CB-010 is an allogeneic anti-CD19 CAR-T cell therapy.
In the ANTLER dose escalation phase, three dose levels of CB-010 were assessed in patients with multiple subtypes of aggressive r/r B-NHL.
According to the data set of all 16 patients treated in this phase, CB-010 was generally well tolerated and the rate of adverse events was similar with autologous or allogeneic anti-CD19 CAR-T cell therapies.
As reported previously, after single dose-limiting toxicity (DLT) at dose level 1, no DLTs were seen at dose levels 2 or 3.
The overall response rate (ORR) was 94% after a single dose of CB-010. The complete response (CR) was achieved in 69% of patients.
Furthermore, 44% of patients had a CR at ≥6 months; 24 months is the longest CR maintained to date, Caribou Biosciences said.
Additionally, the LBCL patient subgroup had a 90% ORR, 70% of patients achieved a CR, and 50% of individuals achieved a CR at ≥6 months. The longest CR maintained was 18 months to date.

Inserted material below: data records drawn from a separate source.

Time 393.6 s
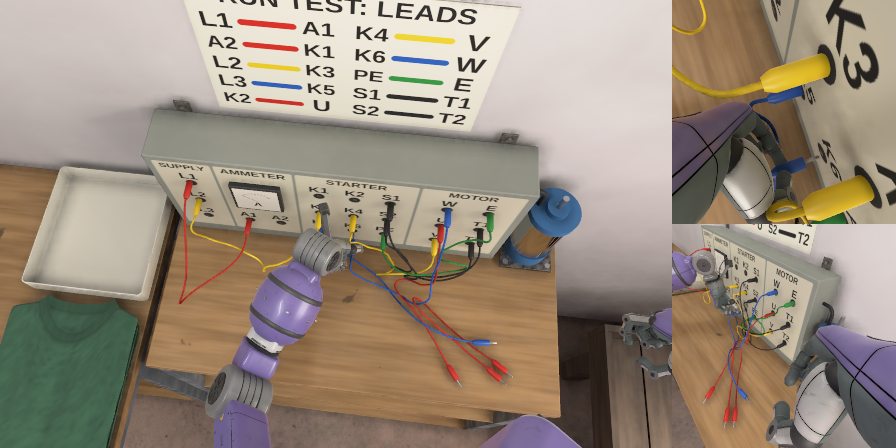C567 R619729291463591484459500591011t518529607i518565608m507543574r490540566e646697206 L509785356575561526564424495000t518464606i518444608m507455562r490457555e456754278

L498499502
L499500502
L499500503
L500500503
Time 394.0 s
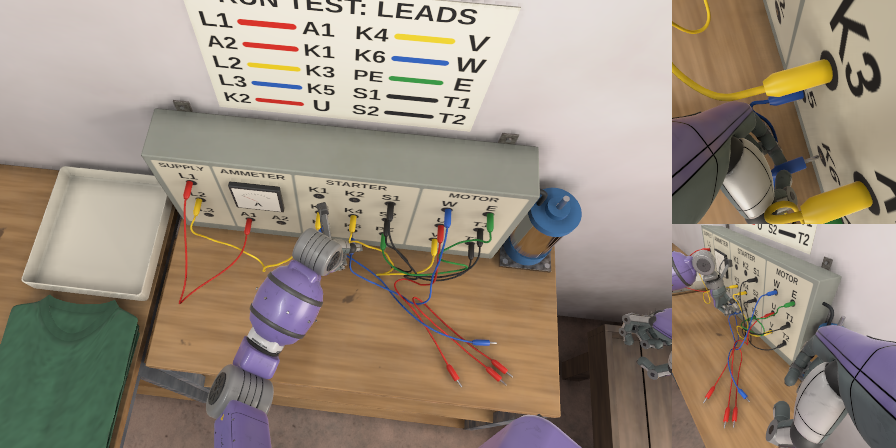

Caribou Biosciences president and CEO Rachel Haurwitz said: “CB-010 dose escalation data rival the responses from autologous cell therapies and demonstrate the potential utility of an off-the-shelf CAR-T cell therapy that could if approved, provide greater access to patients in need.
“We are actively enrolling patients in dose expansion to gain a better understanding of the safety and antitumor activity of CB-010 in a greater number of patients.
“We look forward to determining a recommended Phase 2 dose of CB-010, engaging with the FDA on the next steps, and reporting ANTLER dose expansion data in the first half of 2024.”
Caribou is adding second-line LBCL patients to the ongoing dose expansion phase of the ANTLER clinical trial considering these positive results.
The biopharmaceutical company may include more patients in ANTLER once the RP2D is known. The initial dosage expansion results from the ongoing ANTLER study will be reported by Caribou in H1 2024.